While no participants mentioned explicitly negative comments toward the human feedback, three mentioned challenges in incorporating the feedback with the limited space. One noted:

“I think having feedback is good because it helps me to spot things I missed in my previous iteration. However, I am not sure if the reviewer knows that we have a very limited space to incorporate those comments in our descriptions. When the feedback makes the description becomes too long, then the feedback becomes not helpful anymore.” (H5)

8.2 Automated Feedback

Six participants found the automatic feedback to be useful. For example, with the labels provided in the feedback, three noted that they included the missing items that they did not think about initially. A8 noted:

“When I write down the SD initially, I tend to look at the feedback to see if I miss anything in the scene. It gives me some ideas on what I should see in the scene and if I see some label might be relevant and I miss it, I will include them in my description.” (A8)

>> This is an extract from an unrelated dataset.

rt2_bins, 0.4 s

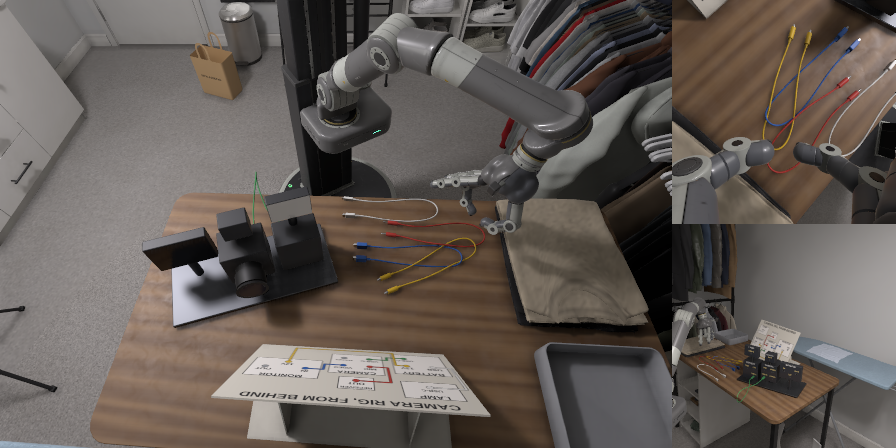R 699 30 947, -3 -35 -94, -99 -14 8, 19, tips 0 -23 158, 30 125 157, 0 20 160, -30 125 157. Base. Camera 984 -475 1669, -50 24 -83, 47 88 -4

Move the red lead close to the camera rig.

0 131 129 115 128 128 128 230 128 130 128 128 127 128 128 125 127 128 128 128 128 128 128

Three participants had a negative impression of the automatic feedback. They noted it did not help in authoring SD because the feedback covered too many labels that were either generic, repetitive, or not relevant. For instance, A14 criticized that the automatic feedback mostly covered the objects and found it not helpful:

“To be honest, I didn’t rely on the feedback too much because the feedback is all about the objects and many of them are duplicated, which made the suggested labels to be irrelevant to the focus of the scene. I think the most important thing is the action in the scene, but they are very limited in the feedback.” (A14)

9 Discussion

9.1 Effects of Feedback

Our results of the analysis with the blind evaluator suggested that automatic feedback enabled by combining scene recognition and natural language processing could support novice describers in improving their SD after controlling the effects of videos. Specifically, we observed a significant improvement in descriptiveness and learning aspects of SD and a strong positive trend in objectiveness. We also showed that the automatic feedback reduces the time cost to produce SD by 45% by alleviating the manual review process. However, we observed that human feedback had stronger effect in improving SD quality. Except for objectiveness, the SD authored by those who received human-feedback had qualities that were equal to or better than the ones authored with automatic-feedback. Thus, whether to employ human reviewers or rely on automatic feedback is still in a trade-off relationship. This insight gives an idea to explore a hybrid approach between human-feedback and automatic-feedback. One direction could be, first, to train the novice with the human-feedback, and slowly transition into automatic-feedback once they are more familiar with the scene description authoring task.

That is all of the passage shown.